Having your finances separate and early on cutting ties will never be easier. Waiting because of how it may look to others or because some thought of failure ... who is keeping score?   you will be much angrier and disappointed in yourself if you stayed. 

Addiction always has chance to fall back... even with separate finances partners need to collectively agree so some day when you buy a house or anything big it is not all your money cause he was providing a living for women who chose or have little option to let anyone with $$ watch them naked ... does he feel good about supporting someone that way instead of building a life with you. 

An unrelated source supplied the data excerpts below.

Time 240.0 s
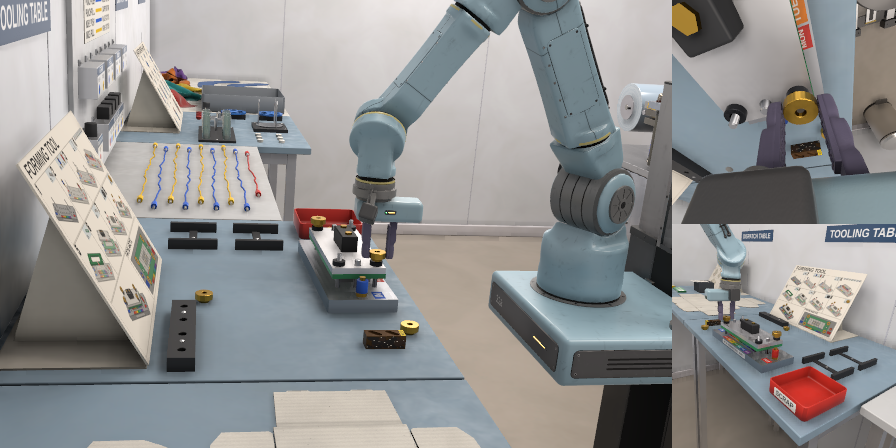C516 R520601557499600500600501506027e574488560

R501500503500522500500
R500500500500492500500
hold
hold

How would he feel if you told family or friends about his expensive Hobby? 

Japanlover56 OP September 24th

UPDATE:

So I went to a session with a military therapist. She said that I needed to decide whether I was invested in the marriage or not, because this is something that makes or breaks a lot of couples. I told the therapist that I wanted to fix our marriage. She told me I needed to be completely blunt with my husband and tell him how I feel, so I did.

About 5 nights ago, I was reflecting on what the therapist said, and my husband could tell I was genuinely upset. He sat down and asked me what was wrong. I told him exactly what the therapist told me, and I started crying as well. I told him that this addiction of his really effects my mental health and my self esteem. I told him I don't feel like I know him anymore, and that I feel like I have been lied to and cheated on for the entirety of the relationship. I told him that the therapist said that most situations like ours end up in divorce.

He started crying, and I have only seen him cry once before this. The first time he cried in front of me was the first time we sat down together and talked about this.

He said that he felt sad and guilty for bringing me such pain and hurting me, as it was never his intention. He said that he does not want a divorce, but he cares about my happiness over his own. He told me that I am his everything and I am the constant in his life, but if I am not happy that he would go and let me find my true happiness. Even if it isnt with him. However, he did ask that we give this some time. He assurred me that he would go talk to a chaplain, as this is what my therapist recommended for him. He said he would talk to whoever he needed to make us stronger and get us back to where we used to be.

So that is where we are at now. We will see where we stand in a month or so.

I truly appreciate everyone that has given me their advice and opinions. I have read every single comment :). I will update you all again here soon.